BES-H is a business electric service hourly delivery tariff. Eligibility depends on voltage, load, and account type—confirm with ComEd business services. Business hourly delivery tariff; confirm eligibility with ComEd based on voltage and load.

How do I get ComEd interval data?

Request Green Button or interval CSV exports via ComEd MyAccount for business accounts, or authorize an advisor under LOA. Green Button CSV exports via ComEd MyAccount or authorized advisor LOA.

Is demand response compatible with hourly pricing?

Yes. Many Illinois manufacturers stack DR payments with hourly pricing savings during called events. Yes—stack DR payments with hourly savings during called events when program rules allow.

Conclusion

ComEd hourly and real-time pricing reward Illinois businesses that treat energy as a time-varying input—not a fixed overhead line. Fixed supply remains right for risk-averse operators with inflexible loads.

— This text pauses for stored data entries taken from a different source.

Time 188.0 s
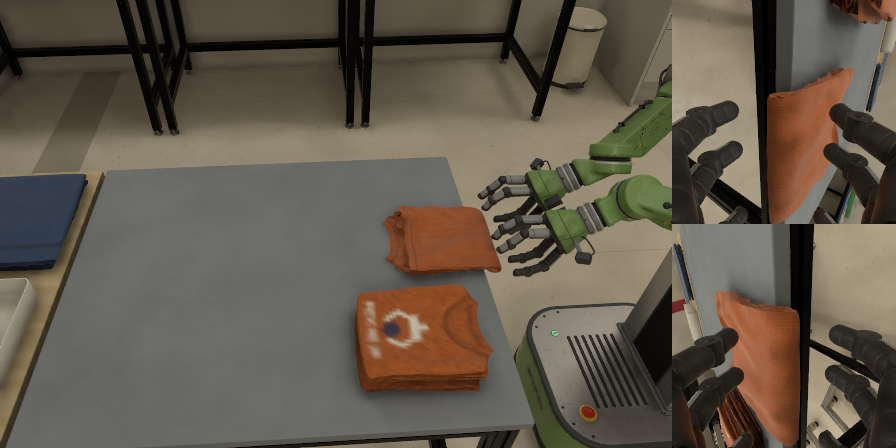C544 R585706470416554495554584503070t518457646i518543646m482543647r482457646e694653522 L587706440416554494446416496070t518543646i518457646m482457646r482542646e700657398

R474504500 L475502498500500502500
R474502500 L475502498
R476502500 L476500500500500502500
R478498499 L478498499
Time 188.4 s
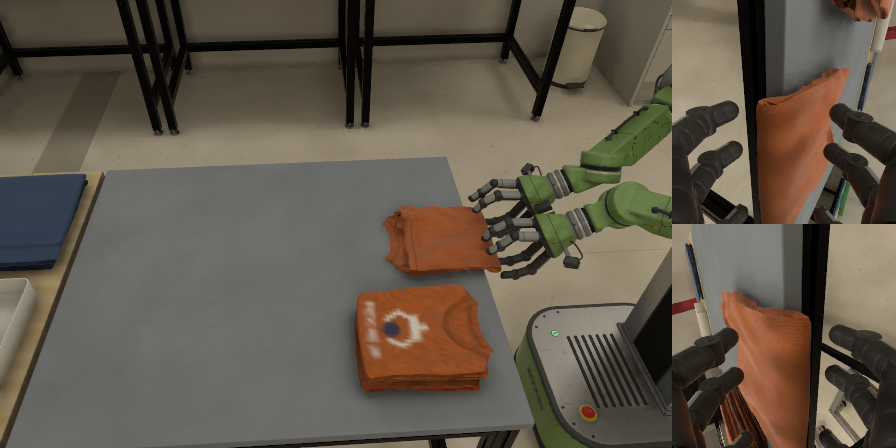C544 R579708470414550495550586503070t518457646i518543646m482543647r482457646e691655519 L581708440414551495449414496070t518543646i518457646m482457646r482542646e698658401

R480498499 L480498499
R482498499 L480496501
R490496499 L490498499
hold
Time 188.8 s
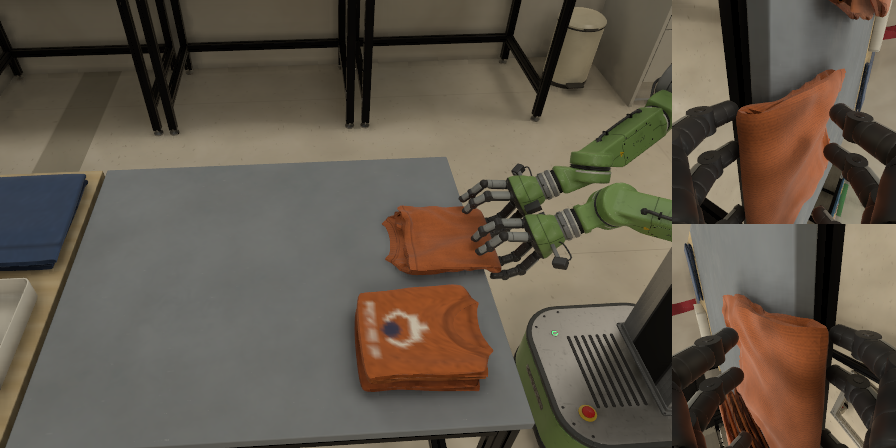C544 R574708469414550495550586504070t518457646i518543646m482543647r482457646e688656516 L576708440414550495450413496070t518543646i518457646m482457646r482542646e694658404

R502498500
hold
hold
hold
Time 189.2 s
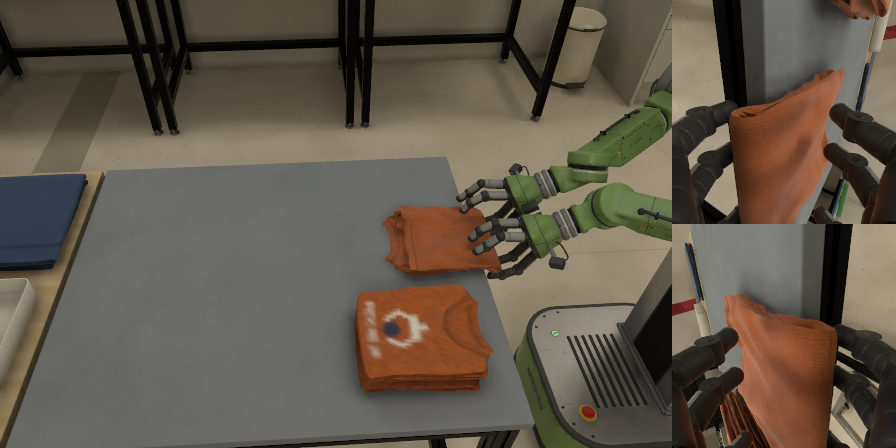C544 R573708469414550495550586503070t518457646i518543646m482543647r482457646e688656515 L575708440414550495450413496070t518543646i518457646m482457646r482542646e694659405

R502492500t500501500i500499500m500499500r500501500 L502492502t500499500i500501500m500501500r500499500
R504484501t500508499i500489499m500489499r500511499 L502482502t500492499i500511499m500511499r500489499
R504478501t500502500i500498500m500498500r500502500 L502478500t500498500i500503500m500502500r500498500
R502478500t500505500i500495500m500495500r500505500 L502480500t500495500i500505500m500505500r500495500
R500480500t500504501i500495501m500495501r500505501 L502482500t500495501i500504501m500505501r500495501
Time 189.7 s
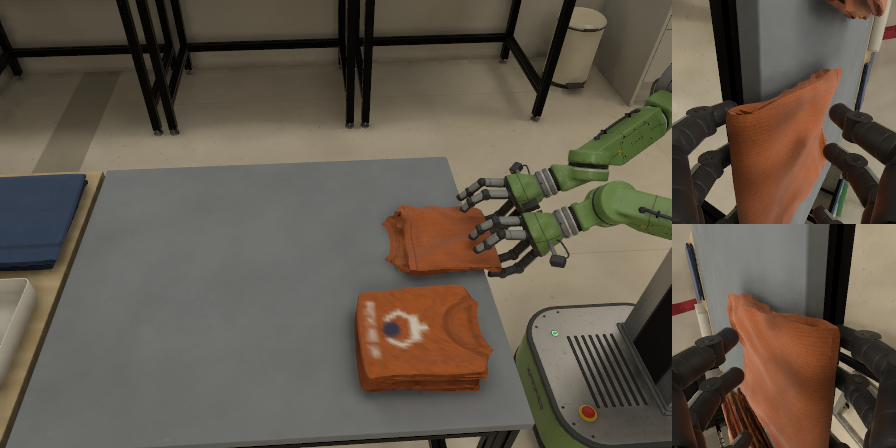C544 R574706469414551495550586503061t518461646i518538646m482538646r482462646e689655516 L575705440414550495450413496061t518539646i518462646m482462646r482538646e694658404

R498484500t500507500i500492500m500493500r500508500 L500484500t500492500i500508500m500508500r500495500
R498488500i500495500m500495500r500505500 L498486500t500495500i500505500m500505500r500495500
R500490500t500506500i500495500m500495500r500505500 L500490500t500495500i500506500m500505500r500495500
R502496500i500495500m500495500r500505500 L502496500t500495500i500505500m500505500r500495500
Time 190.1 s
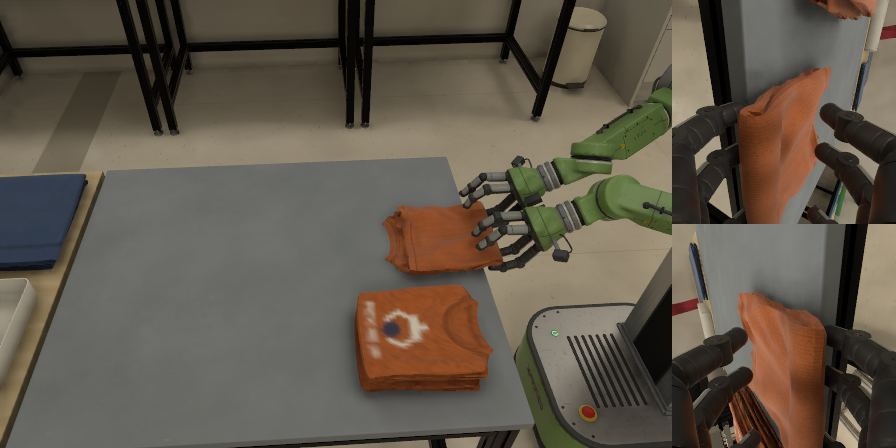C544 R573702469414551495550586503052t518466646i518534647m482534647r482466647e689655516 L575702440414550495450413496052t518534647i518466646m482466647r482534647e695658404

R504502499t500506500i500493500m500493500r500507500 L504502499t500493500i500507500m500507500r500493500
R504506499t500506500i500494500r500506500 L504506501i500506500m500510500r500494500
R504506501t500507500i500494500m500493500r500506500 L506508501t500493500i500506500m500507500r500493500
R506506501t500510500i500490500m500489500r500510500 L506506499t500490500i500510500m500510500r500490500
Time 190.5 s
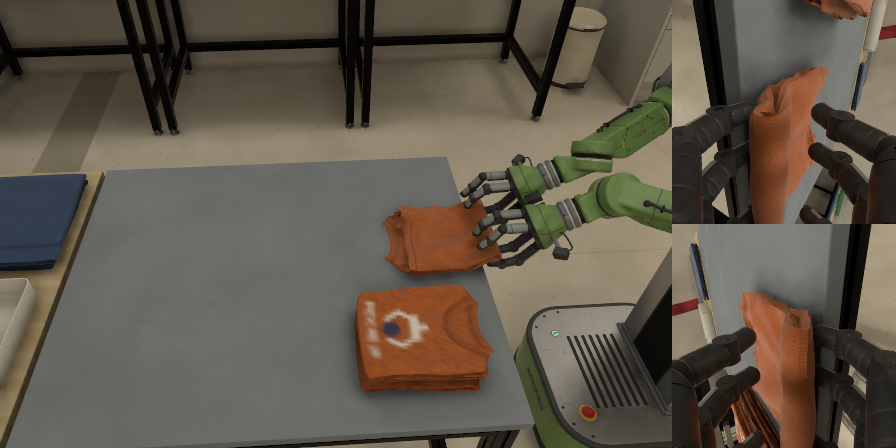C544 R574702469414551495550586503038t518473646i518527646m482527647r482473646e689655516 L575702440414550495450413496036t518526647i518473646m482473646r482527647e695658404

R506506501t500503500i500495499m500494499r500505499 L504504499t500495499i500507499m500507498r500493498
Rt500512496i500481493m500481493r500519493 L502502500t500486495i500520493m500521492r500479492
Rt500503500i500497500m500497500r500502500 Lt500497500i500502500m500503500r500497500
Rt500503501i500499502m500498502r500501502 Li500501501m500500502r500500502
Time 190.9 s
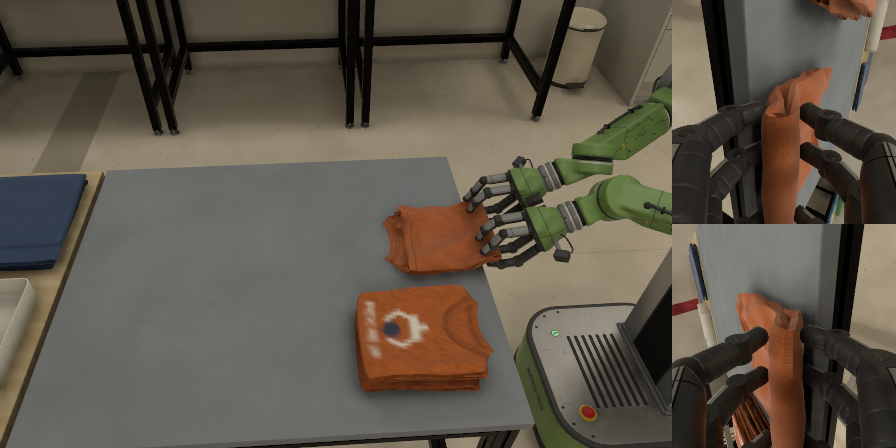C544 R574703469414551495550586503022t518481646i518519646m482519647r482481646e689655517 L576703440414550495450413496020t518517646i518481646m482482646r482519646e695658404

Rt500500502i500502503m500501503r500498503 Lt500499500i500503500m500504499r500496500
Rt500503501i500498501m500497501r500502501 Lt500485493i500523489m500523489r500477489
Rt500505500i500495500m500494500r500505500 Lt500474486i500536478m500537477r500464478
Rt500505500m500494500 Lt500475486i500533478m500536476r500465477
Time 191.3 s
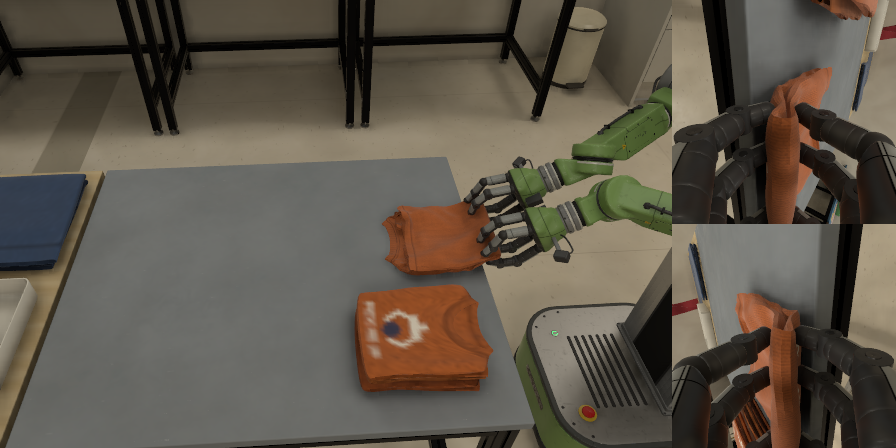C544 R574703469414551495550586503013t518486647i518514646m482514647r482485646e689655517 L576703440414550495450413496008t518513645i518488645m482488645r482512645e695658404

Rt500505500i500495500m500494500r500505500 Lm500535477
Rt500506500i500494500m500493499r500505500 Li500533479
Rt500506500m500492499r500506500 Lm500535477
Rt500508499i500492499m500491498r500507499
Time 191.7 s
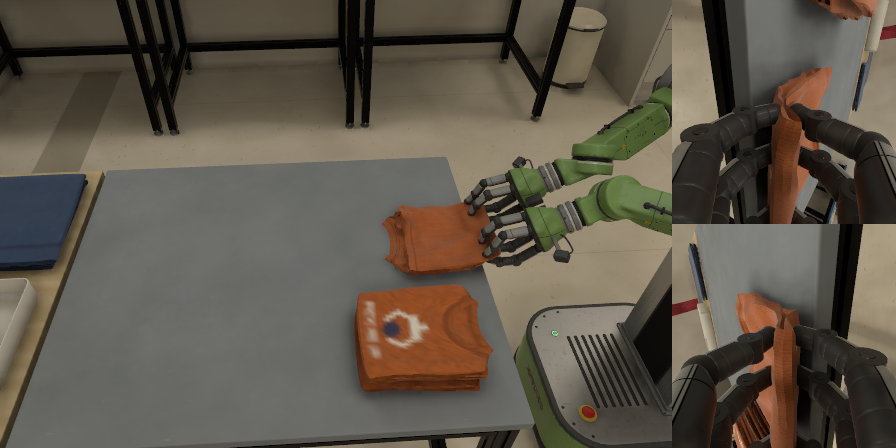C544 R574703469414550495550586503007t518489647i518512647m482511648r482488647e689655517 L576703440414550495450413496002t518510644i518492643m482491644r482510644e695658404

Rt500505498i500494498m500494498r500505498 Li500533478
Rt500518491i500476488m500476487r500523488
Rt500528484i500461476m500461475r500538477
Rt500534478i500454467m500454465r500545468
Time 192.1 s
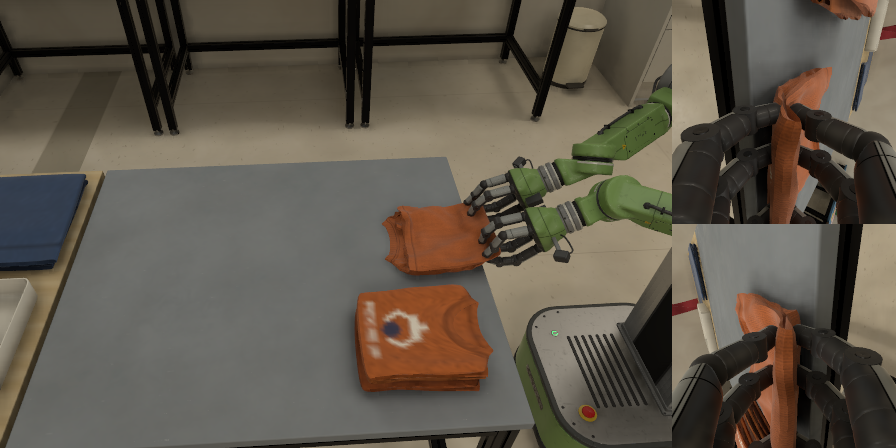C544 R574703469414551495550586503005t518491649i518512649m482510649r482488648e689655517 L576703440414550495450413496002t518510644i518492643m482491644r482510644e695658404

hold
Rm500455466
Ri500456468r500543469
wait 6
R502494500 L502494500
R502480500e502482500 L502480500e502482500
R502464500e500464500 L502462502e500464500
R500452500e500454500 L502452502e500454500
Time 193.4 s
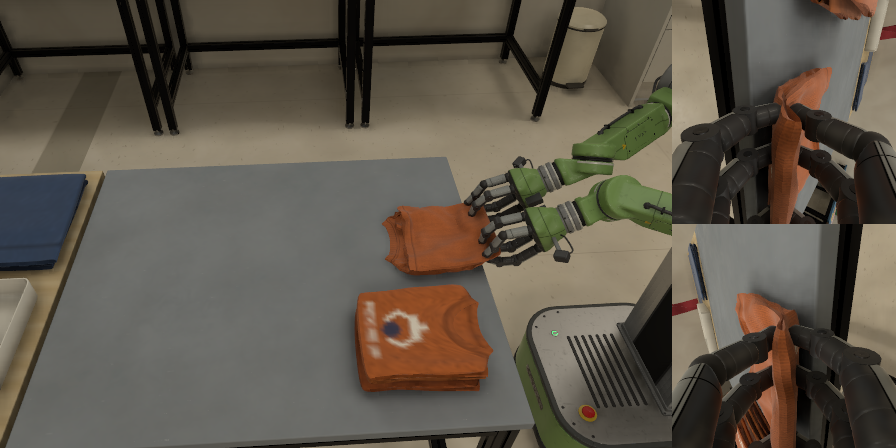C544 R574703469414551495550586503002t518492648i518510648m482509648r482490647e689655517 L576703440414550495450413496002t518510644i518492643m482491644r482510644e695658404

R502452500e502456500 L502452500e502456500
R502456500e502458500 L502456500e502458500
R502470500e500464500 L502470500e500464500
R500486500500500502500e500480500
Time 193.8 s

The switch decision demands 12-month interval repricing, stress tests on extreme weeks, and operational plans automation can execute without risking production.

Manufacturing and warehouse playbooks—staggered startups, thermal storage, overnight charging—translate wholesale market signals into dollars. Pair tariff choices with supply structures that match your risk band, whether full index, block-and-index, or fixed with demand response overlay.

Before enrolling, model your data with our bill analyzer and advisor support outlined in the broker guide. ComEd C&I accounts that invest once in load shift infrastructure compound savings every year PJM prices spike—especially through 2026 capacity transitions. Schedule an annual RTP retrospective comparing modeled versus realized savings—operational drift erodes benefits silently unless interval data is repriced against actual LMP each year. Revisit hybrid block-and-index if tail-risk events exceeded budget bands. Treat ComEd hourly pricing enrollment as a three-year experiment with defined success metrics—not a irreversible structural decision. Illinois manufacturers that set clear RTP KPIs and review them quarterly retain operational buy-in when weather or production changes shift load shapes. Pair enrollment with employee training so shift supervisors understand why schedules move during high LMP hours. Illinois buyers who calendar contract notice dates, exemption renewals, and rebate deadlines in one place reduce last-minute renewals at unfavorable rates. See our BES vs hourly rate classes for related Illinois guidance.